Real personal disposable income fell 5.8% in the fourth quarter and the personal savings rate – the percentage of overall disposable income that is spent on savings each month – fell to 7.4% from 9.5 % in the third quarter.
This could be a worrying sign of financial precariousness for low-income families, as many rely on cash reserves built up during the pandemic to protect them against price spikes.
Percentage change from
gross domestic product
Since the last trimester
before the pandemic
Percentage change from
gross domestic product
Since the last trimester before
A striking change in the pandemic is that with dining, travel and other in-person experiences reduced, consumers have started to spend more on goods. Fourth quarter figures showed the continued return to a more conventional balance.
Spending on goods rose just 0.5% – after declining in the third quarter – while spending on services rose 4.7%.
Availability was part of the equation. As companies outbid each other to get to the front of the pack to supply the parts that make up their finished products, material shortages for hard-to-find components, such as computer chips, remain a headache.
Even so, the average business owner “sees a very strong environment right now,” said Oren Klachkin, chief economist for US industry and regional research at Oxford Economics. “They want to increase investment because they want to meet that demand – and they have every reason to invest.”
Jeff Somple, president of Mack Molding — a contract manufacturer in Arlington, Vermont, that creates custom components and complete products for other companies — said business had been profitable, if not booming. But staffing and ongoing supply bottlenecks have prevented production capacity at its factories from keeping pace. His team often had to refuse orders.

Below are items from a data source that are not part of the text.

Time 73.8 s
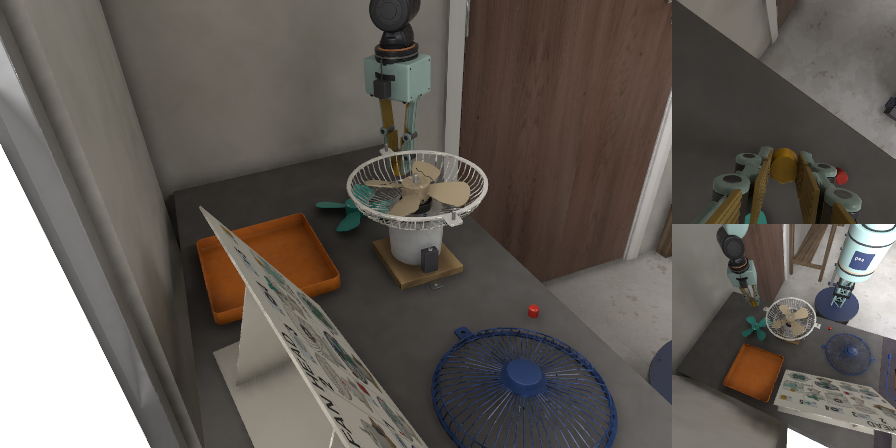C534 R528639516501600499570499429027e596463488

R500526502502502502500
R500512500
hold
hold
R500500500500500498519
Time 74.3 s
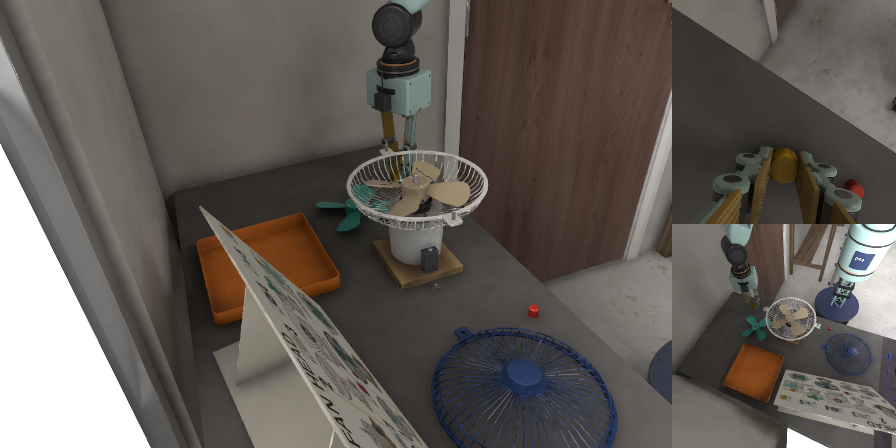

“Every day, our #1 challenge is to source the parts we need to make the products,” whether it’s raw resin or a circuit board from China, and then “scramble to find enough people” to work on the assembly, he said. .
The company raised the entry-level salary to around $15 per hour and the average salary to around $20 per hour. That didn’t stop a rush of employees quitting or changing careers just as business picked up.
Some prefer work-from-home opportunities, Mr. Somple said, or the option of more flexible hours than those offered at a factory. Of those who stayed, many were absent due to the spread of Covid-19 infections this winter: “It’s a bit of a whac-a-mole here when we walk in on Mondays and ask, ‘Who shows up at the work and what parts appear that we can put into the products we make?”
When bidding for printed circuit boards, lead time – the number of days from the time an order is placed to the time these items arrive at the factory – has been one year in some cases. “We can rely on 30 different suppliers to make a product,” he explained. “So if a supplier has a problem and lets us down, you know we could shut down a whole production line that has 20 people working on it because we can’t get that one thing.”
Leisure, hospitality, travel and other service-related sectors are bracing for the worst of winter and what’s left of Omicron’s surge, while bracing for what businesses and consumers are hoping for to be an animated throwback to something resembling normal.
Southwest Airlines said Thursday that ticket sales were lower and customer cancellations were on the rise due to the Omicron variant. The airline expects losses in January and February. But Bob Jordan, executive vice president of Southwest, who will take over as chief executive next week, said in a statement that he expects to report profits in March and throughout the year. “The worst seems to be behind us,” he said.
Ben Casselman and Niraj Chokshi contributed report.